I wanted to set up four of the inexpensive GE 45600 remotes so that all their buttons do the same thing, now and forever.
I lined them up side-by-side, reset them all, and then put them all in to “Secondary” mode.
Then I added from Vera, and all the LEDs blinked in tandem.
To my surprise, the Vera included all four AS ONE REMOTE.
That is, all four had the same Node number. Buttons are indistinguishable… hitting “5 ON” on one Remote looks exactly the same as hitting “5 ON” on the second remote – even shows as a dupe.
Is there any downside to this? It’s pretty much exactly what I want, but I fear I’ve violated a whole litany of mesh network rules.
Is there a ‘software’ Vera way to make all four remotes work the same, or would I have to add four trigger copies for everything?

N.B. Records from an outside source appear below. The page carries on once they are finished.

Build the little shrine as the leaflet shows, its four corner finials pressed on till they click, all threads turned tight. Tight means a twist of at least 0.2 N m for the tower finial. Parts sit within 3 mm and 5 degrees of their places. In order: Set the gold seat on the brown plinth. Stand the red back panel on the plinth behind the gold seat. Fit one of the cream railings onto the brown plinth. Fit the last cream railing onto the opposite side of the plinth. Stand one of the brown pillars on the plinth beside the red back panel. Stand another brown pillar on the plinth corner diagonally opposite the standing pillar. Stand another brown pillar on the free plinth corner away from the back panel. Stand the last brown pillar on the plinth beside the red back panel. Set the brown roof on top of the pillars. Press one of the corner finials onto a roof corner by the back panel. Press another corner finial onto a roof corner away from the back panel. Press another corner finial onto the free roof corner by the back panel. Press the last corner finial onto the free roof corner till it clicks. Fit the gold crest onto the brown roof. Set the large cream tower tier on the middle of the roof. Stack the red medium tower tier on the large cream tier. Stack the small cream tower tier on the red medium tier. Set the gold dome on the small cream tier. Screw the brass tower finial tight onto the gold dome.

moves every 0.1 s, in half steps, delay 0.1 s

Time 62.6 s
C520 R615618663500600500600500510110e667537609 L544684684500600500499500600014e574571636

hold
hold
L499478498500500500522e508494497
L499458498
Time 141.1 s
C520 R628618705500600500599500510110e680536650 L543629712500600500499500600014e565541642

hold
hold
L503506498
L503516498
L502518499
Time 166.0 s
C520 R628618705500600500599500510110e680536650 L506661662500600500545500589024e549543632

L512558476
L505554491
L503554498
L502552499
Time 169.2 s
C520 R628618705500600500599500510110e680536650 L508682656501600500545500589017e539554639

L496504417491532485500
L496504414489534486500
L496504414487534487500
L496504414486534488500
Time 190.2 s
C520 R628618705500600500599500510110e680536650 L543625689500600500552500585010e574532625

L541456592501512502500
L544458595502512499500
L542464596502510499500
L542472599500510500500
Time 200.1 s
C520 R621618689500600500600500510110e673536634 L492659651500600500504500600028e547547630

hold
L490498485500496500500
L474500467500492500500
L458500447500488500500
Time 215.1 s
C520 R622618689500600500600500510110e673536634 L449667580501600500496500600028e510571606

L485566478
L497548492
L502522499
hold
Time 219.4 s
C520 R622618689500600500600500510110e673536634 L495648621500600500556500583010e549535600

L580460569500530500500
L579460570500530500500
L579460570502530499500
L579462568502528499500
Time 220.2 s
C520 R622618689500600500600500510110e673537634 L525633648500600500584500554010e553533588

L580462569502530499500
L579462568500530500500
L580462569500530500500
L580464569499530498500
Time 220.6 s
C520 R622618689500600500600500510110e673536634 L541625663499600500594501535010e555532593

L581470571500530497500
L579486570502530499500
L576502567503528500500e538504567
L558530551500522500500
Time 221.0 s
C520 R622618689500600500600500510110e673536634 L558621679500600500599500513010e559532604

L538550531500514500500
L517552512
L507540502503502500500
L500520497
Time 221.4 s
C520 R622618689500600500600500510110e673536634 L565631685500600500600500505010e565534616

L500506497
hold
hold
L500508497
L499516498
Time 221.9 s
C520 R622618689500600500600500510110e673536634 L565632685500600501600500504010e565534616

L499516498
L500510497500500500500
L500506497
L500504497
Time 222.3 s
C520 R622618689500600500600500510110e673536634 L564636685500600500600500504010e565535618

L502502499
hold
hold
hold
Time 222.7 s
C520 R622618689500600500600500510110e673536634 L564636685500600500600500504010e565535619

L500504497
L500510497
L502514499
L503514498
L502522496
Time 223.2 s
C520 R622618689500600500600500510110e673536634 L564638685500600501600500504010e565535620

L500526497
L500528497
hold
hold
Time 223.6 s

These remotes, being battery operated, do not route or participate in the mesh network. So, if your setup works, it should be fine. Certainly it won’t hurt the network.
However, I am very surprised to hear that all four remotes appear as a single node. Normally, each one should have it’s own node ID. I’m going to get another 45600 and try to reproduce your results.
Groundloop, Would you mind looking inside each of your remotes and writing the revision# it is on a white label with blue writing (example G093211)? I can get my first one working, but none of the later ones will join the network.
Interesting. Mine have: “G093511” (one unit) and “G093211” (two units) on the stickers.
I only tried it once, but the process was to push identical buttons on all the remotes to reset/clear them, then add as secondary (9 6 7). Then bring close and press “+” on the VeraLite. All the LEDs then flashed in tandem and one Node was added.
(I was expecting them to add sequentially as separate nodes, but there’s some advantage to having them be clones.)